When Is Manspreading on a Flight Okay?
The short answer is never. The long answer is...also never.
Manspreading, per the Merriam-Webster dictionary, is “the act or practice by a man of sitting with the legs spread wide apart (as in a public seating area) in a way that intrudes on the space of others.” Further, according to Urban Dictionary, manspreading serves to create “space for genitalia,” and has “come under fire by certain feminist-leaners who insist the practice takes up too much room on crowded trains.” (Because it is, of course, only annoying for feminist-leaners and not anyone else.)
That said, however, a recent post surrounding manspreading on planes to the r/mildlyinfuriating subreddit seemed to bring out people of all different beliefs, from all corners of the internet. “At least it was a short flight,” Reddit user with the account name u/deilyk wrote alongside a photo of her seatmate stretching his right leg into her space, even going so far as to tuck his foot under her bag.

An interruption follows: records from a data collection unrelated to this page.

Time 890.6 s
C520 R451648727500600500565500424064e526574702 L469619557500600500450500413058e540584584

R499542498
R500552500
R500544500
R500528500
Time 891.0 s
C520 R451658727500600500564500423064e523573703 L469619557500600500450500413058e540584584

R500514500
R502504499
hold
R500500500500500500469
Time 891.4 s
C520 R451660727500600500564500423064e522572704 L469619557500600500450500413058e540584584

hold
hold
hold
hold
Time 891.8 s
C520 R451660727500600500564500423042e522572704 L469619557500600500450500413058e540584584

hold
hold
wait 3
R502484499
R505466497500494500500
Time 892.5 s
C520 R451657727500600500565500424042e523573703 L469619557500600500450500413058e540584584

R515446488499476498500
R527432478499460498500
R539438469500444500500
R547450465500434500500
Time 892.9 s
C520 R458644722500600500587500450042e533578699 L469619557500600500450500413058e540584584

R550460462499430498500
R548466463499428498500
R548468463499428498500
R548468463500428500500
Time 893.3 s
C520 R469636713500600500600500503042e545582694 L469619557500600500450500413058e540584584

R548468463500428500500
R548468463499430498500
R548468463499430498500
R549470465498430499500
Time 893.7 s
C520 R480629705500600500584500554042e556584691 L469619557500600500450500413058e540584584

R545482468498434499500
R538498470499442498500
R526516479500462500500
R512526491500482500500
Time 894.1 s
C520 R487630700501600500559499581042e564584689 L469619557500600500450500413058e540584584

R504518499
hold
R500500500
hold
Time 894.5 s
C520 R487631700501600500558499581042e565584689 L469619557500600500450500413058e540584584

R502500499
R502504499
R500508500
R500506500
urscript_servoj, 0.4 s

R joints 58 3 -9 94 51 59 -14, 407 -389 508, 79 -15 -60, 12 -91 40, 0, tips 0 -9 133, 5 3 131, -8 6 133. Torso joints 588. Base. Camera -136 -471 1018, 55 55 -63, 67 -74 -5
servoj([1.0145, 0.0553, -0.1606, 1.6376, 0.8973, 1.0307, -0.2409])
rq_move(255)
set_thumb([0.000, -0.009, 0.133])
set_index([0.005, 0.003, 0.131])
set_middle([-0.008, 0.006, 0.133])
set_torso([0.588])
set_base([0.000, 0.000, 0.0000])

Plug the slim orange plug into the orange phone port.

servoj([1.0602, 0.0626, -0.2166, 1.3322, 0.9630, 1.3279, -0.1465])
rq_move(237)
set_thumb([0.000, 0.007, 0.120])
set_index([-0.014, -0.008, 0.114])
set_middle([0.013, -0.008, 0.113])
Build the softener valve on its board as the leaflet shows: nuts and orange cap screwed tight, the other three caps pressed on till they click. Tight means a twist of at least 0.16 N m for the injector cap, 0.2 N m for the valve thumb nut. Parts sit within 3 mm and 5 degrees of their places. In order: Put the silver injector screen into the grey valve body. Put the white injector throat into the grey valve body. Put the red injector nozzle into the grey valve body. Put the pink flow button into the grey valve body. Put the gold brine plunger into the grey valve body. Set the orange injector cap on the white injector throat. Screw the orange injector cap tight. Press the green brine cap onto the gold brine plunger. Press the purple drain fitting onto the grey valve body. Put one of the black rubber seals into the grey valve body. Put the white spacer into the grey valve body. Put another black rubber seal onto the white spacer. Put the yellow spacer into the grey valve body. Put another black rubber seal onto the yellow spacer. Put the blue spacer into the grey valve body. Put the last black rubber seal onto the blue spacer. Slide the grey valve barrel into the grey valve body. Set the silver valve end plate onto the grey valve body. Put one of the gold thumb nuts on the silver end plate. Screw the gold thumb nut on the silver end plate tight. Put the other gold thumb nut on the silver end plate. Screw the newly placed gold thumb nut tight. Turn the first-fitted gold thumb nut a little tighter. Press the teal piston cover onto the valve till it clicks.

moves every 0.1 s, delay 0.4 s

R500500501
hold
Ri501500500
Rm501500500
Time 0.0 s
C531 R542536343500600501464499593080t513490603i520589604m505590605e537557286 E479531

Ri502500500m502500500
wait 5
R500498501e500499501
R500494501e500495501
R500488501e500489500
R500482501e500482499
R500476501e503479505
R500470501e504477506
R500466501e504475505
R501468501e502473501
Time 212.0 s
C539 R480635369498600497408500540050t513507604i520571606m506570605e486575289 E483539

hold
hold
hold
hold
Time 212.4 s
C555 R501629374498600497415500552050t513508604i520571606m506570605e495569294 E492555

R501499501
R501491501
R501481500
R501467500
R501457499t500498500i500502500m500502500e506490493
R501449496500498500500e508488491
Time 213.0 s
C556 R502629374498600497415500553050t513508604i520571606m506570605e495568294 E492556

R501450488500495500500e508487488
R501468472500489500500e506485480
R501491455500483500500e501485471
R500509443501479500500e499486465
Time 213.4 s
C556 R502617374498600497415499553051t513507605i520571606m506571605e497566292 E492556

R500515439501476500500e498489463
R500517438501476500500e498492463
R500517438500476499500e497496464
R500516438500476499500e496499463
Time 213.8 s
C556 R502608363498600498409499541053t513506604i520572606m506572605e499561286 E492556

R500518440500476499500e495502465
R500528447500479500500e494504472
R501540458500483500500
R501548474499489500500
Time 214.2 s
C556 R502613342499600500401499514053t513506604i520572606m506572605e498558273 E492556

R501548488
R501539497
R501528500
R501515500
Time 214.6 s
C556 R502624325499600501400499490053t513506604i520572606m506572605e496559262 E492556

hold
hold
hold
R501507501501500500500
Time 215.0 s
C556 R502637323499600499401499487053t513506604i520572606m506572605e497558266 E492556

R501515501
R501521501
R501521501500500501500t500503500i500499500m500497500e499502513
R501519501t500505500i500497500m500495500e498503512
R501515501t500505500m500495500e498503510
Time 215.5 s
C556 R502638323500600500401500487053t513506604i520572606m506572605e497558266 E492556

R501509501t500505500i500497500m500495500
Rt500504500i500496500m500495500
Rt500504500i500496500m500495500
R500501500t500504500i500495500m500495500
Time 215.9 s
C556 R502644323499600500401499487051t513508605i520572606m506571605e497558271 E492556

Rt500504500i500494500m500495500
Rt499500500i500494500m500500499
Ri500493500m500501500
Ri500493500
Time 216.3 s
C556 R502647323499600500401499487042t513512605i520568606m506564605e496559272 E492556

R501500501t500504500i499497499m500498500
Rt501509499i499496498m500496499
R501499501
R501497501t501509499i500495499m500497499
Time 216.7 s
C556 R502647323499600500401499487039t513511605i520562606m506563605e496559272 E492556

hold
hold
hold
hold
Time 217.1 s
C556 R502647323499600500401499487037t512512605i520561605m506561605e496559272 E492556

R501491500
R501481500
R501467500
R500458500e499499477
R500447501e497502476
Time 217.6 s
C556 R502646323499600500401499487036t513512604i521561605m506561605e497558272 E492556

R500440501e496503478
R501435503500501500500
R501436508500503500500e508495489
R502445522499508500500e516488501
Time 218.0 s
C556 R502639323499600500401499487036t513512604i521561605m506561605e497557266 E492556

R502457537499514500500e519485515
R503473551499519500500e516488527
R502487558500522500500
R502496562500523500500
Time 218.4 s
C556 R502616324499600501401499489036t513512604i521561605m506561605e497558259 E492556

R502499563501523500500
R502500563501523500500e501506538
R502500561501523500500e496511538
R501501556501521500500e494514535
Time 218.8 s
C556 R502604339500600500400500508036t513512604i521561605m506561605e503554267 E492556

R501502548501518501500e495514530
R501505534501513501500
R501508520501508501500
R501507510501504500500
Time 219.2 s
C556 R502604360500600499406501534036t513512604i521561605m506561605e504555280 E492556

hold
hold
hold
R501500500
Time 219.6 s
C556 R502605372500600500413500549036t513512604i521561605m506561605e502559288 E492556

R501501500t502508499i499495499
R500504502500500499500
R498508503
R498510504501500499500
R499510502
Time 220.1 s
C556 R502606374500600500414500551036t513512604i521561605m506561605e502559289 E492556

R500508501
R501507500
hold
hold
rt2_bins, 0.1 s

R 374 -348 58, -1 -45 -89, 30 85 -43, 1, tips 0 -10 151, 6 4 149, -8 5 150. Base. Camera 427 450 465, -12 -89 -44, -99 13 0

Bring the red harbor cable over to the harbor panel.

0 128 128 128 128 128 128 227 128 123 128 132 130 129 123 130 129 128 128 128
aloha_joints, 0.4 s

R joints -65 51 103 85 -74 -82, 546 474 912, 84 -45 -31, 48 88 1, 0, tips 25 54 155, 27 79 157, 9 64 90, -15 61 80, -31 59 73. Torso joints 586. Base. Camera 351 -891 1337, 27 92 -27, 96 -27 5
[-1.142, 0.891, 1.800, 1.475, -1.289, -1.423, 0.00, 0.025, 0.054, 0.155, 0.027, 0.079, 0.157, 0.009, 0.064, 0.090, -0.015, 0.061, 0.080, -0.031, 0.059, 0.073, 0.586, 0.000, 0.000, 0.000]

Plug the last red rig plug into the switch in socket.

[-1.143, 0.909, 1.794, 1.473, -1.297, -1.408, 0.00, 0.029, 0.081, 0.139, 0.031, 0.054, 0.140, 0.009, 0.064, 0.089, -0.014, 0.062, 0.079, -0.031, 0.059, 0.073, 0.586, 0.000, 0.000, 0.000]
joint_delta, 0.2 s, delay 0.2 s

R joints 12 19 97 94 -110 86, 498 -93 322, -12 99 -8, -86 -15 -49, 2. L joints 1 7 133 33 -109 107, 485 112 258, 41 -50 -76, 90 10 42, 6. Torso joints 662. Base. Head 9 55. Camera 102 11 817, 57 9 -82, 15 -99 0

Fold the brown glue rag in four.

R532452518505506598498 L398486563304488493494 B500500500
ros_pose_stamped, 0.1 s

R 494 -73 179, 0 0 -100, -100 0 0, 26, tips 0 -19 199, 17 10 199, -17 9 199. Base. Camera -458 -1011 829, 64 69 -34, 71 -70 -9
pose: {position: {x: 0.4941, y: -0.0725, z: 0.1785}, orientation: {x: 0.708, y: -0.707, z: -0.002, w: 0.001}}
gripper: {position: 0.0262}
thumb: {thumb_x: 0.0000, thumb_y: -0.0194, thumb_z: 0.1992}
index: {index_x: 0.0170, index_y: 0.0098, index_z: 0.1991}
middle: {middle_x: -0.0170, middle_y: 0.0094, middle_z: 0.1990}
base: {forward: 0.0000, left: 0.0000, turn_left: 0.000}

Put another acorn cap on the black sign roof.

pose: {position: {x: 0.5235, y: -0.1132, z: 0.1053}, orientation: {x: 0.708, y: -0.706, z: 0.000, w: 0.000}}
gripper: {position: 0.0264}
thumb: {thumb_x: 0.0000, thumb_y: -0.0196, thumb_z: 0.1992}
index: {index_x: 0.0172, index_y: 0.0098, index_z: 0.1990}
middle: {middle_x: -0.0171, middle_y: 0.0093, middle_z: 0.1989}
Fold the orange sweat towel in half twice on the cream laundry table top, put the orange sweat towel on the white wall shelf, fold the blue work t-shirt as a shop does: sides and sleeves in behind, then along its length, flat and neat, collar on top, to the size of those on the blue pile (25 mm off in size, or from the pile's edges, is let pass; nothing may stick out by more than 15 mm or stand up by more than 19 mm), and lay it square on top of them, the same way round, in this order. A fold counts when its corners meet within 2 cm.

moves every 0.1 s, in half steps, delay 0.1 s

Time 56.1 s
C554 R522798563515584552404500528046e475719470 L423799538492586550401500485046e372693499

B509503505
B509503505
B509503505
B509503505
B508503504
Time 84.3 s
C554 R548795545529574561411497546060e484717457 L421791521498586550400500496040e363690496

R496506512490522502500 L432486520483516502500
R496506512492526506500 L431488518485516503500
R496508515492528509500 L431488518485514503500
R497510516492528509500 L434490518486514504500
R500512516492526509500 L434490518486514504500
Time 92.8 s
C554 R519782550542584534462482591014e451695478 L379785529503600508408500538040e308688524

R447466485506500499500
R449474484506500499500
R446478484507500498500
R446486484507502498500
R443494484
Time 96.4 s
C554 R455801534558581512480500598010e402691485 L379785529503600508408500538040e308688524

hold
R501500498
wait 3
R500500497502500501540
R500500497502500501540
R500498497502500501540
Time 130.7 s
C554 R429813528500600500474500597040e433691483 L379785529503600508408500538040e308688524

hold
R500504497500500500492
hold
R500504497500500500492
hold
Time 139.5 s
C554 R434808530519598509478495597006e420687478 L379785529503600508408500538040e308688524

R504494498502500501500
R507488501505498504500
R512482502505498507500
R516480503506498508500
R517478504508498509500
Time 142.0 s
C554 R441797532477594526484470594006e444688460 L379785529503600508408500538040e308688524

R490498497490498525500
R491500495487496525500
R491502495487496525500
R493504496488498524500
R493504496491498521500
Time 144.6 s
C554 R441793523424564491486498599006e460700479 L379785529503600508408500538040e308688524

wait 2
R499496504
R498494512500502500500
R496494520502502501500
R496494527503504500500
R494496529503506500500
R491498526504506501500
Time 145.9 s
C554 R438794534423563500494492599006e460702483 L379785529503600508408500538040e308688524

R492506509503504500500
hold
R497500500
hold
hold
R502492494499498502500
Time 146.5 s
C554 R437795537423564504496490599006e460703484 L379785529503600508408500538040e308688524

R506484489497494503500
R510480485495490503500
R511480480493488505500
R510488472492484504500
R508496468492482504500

Unsurprisingly, chaos ensued in the comment section with nearly 2,000 users chiming in.
“See naw I’m a 6’4 190lb grown dude and I still stay inside my seat fuck people that do that,” one user wrote.
“On a recent flight, someone shoved their foot right up against mine (in my area) and I grabbed their toes with my toes. They moved away after that,” said another. Others still argued that planes are small, that it’s difficult not to manspread and that, in most cases, should you ask someone politely to move their leg, they’ll happily oblige.
It begs the question, what is proper etiquette where manspreading on a flight is involved? When is it appropriate and when is it not?
I’ll tell you: it’s never okay. If you’re 6’4″ and 190 lbs? Still not okay. If you require extra leg room, pay for it. You don’t get to encroach on other people’s already-limited space — being in the middle seat is bad enough. And sure, the other passenger could kindly ask you to close your legs but there’s something that feels inherently bad about having to ask someone to move, regardless of how nicely you package it — particularly if you have to sit next to each other for hours on end.
On top of that, stories of passengers losing their minds over seemingly nothing at all and subsequently attacking flight attendants and/or other passengers are a dime a dozen these days. Evidenced by a Google search of the term “unruly passenger,” which will turn up hundreds of thousands of results, you can never be too sure about how anyone will react to anything, lest alone being told to get away from you.
In short, it would be a whole lot easier for all parties if we could all just keep our legs spread within the confines of our own spaces, and not put our seatmates in a position where they have to comment on degree of said spread — albethey feminist-leaners or not.